Berita politik prabowo subianto yang humanis, berani dan tegas

Transforming Cooperatives into Instruments for Equality and Autonomy

Transforming Cooperatives into Instruments for Equality and Autonomy

Oleh Prabowo Subianto, disadur dari “Strategi Transformasi Nasional: Menuju Indonesia Emas 2045,” halaman 211-212, edisi softcover keempat.

Koperasi pada dasarnya tentang menjadikan lapangan bermain lebih merata. Mereka ada untuk memberdayakan orang-orang yang berada dalam kekurangan, itulah mengapa revitalisasi koperasi dalam ekonomi kita sangat penting.

Namun, hal ini tidak berarti kita harus menguatkan koperasi atas biaya sektor swasta. Jauh dari itu. Doktrin ekonomi kita mendorong persaingan: biarkan sektor swasta, Badan Usaha Milik Negara (BUMN), dan koperasi bersaing untuk kemajuan.

Namun koperasi-lah yang bertugas mendukung atau memberdayakan yang kurang beruntung. Prinsip ini bukan tentang menciptakan oposisi tetapi tentang maju bersama.

Dengan demikian, sektor swasta, BUMN, dan koperasi sama-sama memiliki peran dalam mendorong ekonomi bangsa kita. Masing-masing, dengan kekuatan uniknya, dapat memberikan kontribusi yang signifikan. Pendekatan ini telah memberikan kesuksesan di negara-negara seperti Korea, Thailand, Malaysia, Vietnam, dan China.

Pernah ada waktu ketika koperasi Indonesia menjadi dambaan banyak negara, yang datang untuk belajar dari inisiatif kita seperti BIMAS dan BULOG, dan perjalanan kita menuju swasembada.

Saya yakin bahwa dengan kepemimpinan yang tepat, koperasi di Indonesia bisa berkembang dan menjadi alat yang kuat untuk keadilan.

Ya, pasti akan ada tantangan dan kegagalan.

Misalnya, mari kita bicarakan tentang produksi dan distribusi pupuk. Pupuk diproduksi oleh pabrik-pabrik milik negara, oleh rakyat, bukan? Uang rakyat membangun pabrik-pabrik tersebut. Modal kerja adalah uang rakyat. Namun, begitu pupuk diproduksi dan siap untuk didistribusikan, akhirnya berada di tangan distributor swasta. Saat era Presiden Suharto, era Orde Baru, tidak seperti ini. Distribusi pupuk ditangani oleh koperasi-koperasi unit desa (KUD).
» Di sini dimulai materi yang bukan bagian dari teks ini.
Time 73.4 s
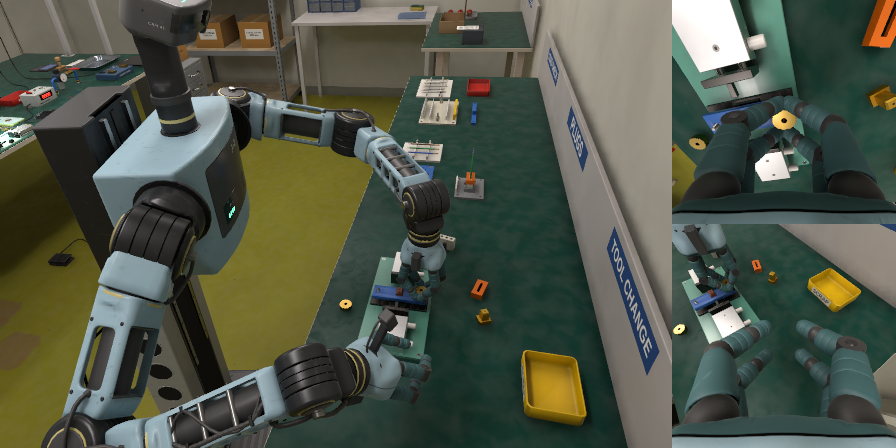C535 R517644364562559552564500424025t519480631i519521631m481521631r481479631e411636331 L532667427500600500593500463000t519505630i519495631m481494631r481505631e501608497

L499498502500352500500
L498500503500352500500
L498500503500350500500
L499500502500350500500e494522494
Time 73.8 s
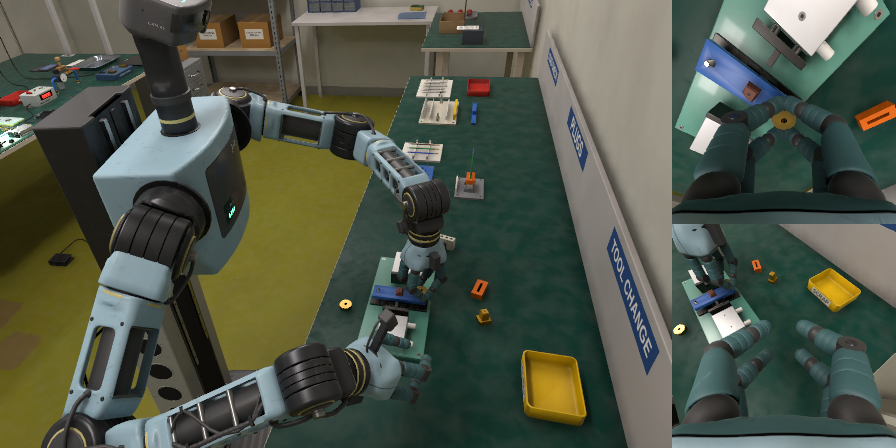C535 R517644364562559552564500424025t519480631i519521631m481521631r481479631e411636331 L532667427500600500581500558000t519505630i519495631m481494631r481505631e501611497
Karena beberapa melihat koperasi tidak sejalan dengan prinsip pasar bebas, mereka digantikan oleh perusahaan swasta. Dengan privatisasi, distribusi jatuh ke tangan perseroan terbatas (PT), membawa pada skenario yang terlalu familiar di Indonesia, bukan? Nepotisme menjadi sorotan.
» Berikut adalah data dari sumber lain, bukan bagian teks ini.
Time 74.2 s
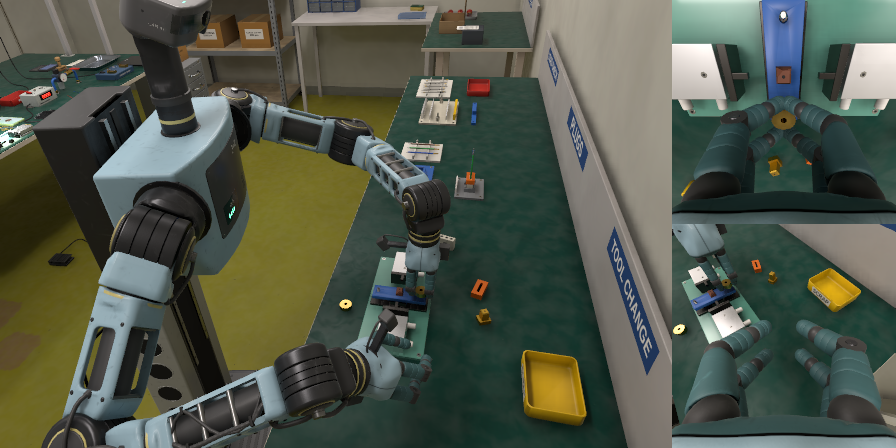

Jadi, kita perlu kembali ke prinsip-prinsip yang benar. Ini adalah milik rakyat, dibangun dengan uang rakyat, didanai oleh anggaran negara – uang rakyat; distribusinya juga seharusnya melalui rakyat, melalui koperasi dan pemerintah jika diperlukan.
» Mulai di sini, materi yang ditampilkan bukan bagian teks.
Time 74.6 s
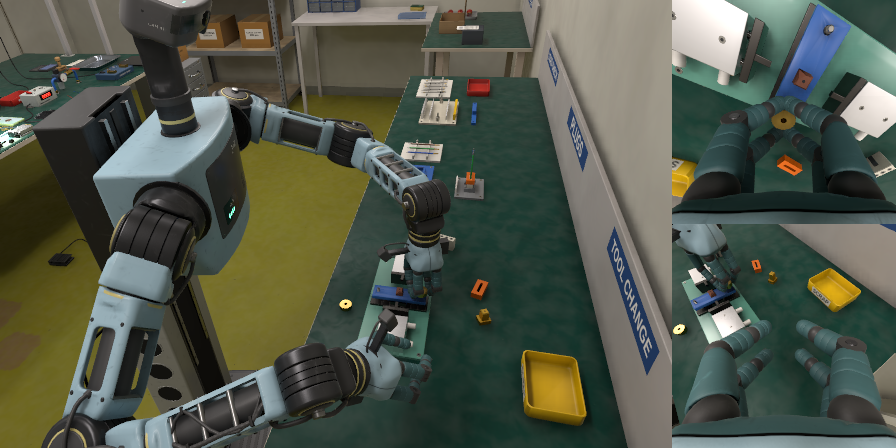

Jauh dari menjadi alat untuk keadilan, koperasi juga dapat mendorong swasembada kita. Namun hal ini memerlukan upaya bersama, pemikiran, dan komitmen yang serius. Kita tidak boleh menangani ini seperti bisnis biasa. Ini bukan tugas biasa. Kita harus mendekatinya sebagai upaya nasional.